| HN Mirror

Y	Hacker News new \| ask \| show \| jobs

by godelski 794 days ago

This is not quite accurate, but complex because measurement is hard. The things they are being tested on are almost surely within the dataset. Let's take the bar exam for instance. Sure, we don't know what's in GPT data, but we know it has reddit, and we know reddit has many similar if not exact questions on it. We know that the first GPT4 did not have good semantic similarity matching because they just used a 3 substring matching on 50 chararcters (Appendix C) and they only consider the false positive nature. Then there's this line...

  The RLHF post-training dataset is vastly smaller than the pretraining set and unlikely to have any particular question contaminated. However we did not check explicitly.
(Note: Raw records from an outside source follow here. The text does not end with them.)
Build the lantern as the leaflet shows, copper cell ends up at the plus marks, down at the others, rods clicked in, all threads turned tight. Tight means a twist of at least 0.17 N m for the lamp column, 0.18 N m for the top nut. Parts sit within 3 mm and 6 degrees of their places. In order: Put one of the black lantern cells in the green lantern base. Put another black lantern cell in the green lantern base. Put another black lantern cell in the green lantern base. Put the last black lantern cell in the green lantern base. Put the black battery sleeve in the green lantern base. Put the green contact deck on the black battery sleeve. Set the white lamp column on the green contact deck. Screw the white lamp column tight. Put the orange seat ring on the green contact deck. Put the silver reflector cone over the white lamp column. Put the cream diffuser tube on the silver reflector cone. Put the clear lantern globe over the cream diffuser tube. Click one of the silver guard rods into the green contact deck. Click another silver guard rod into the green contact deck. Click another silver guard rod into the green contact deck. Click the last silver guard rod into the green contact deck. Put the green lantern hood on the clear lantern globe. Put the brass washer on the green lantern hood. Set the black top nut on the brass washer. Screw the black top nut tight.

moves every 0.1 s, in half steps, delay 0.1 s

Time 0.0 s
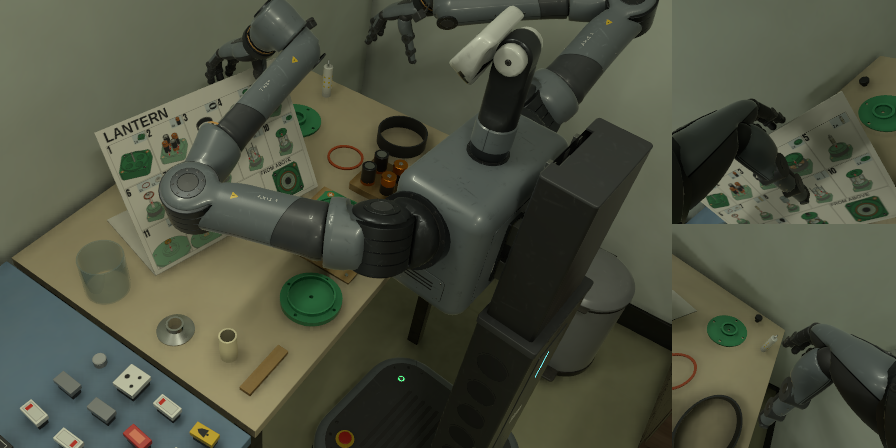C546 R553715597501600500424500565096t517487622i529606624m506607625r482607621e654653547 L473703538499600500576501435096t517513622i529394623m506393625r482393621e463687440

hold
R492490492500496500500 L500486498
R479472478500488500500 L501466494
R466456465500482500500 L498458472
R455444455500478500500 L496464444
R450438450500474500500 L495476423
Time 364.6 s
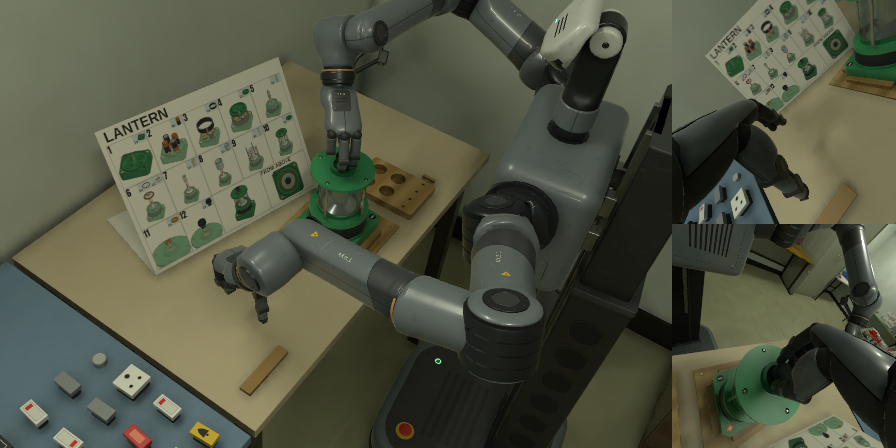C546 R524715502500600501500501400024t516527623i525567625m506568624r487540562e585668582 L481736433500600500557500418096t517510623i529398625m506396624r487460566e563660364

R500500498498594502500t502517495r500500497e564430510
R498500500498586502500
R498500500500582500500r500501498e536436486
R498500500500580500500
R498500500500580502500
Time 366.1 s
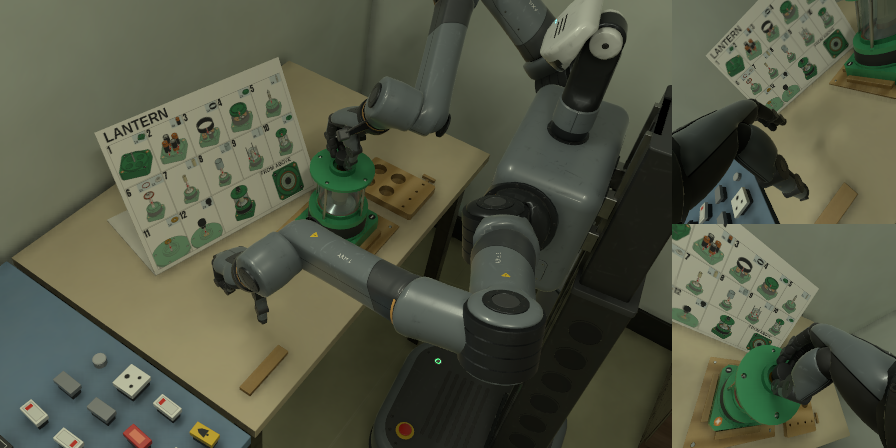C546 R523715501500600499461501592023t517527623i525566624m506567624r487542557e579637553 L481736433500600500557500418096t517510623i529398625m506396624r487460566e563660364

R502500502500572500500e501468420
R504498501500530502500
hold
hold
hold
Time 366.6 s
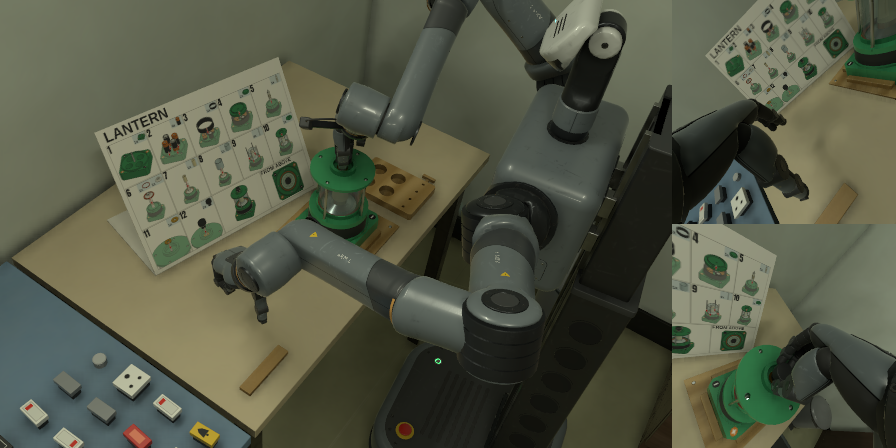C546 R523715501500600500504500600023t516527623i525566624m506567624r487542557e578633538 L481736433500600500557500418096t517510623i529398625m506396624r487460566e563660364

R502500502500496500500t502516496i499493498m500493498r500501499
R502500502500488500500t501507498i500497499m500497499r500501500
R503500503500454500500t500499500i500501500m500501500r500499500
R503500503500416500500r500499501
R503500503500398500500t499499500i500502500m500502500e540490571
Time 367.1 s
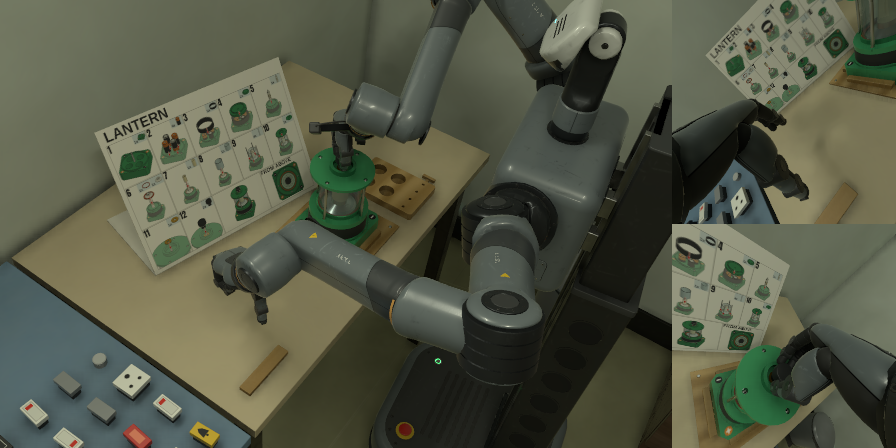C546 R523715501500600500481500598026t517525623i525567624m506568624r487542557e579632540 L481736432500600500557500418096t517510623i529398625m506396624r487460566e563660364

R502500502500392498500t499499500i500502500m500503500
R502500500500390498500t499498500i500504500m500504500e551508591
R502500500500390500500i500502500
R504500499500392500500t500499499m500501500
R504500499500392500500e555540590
But my favorite is the HumanEval. I'll just remind everyone that this was written by 60 authors, mostly from OpenAI

  We evaluate functional correctness on a set of 164 handwritten programming problems, which we call the HumanEval dataset. ... __It is important for these tasks to be hand-written, since our models are trained on a large fraction of GitHub, which already contains solutions to problems from a variety of sources.__

The problems? Well they're leetcode style... Can you tell me you can write leetcode style questions that

  Human Eval 2

  Prompt:
  def truncate_number(number: float) -> float: """ Given a positive floating point number, it can be decomposed into and integer part (largest integer smaller than given number) and decimals (leftover part always smaller than 1). Return the decimal part of the number. >>> truncate_number(3.5) 0.5 """ 

  Solution:
  return number % 1.0 

  Human Eval 4

  Prompt:
  from typing import List def mean_absolute_deviation(numbers: List[float]) -> float: """ For a given list of input numbers, calculate Mean Absolute Deviation around the mean of this dataset. Mean Absolute Deviation is the average absolute difference between each element and a centerpoint (mean in this case): MAD = average | x - x_mean | >>> mean_absolute_deviation([1.0, 2.0, 3.0, 4.0]) 1.0 """ 

  Solution
  mean = sum(numbers) / len(numbers) 
  return sum(abs(x - mean) for x in numbers) / len(numbers)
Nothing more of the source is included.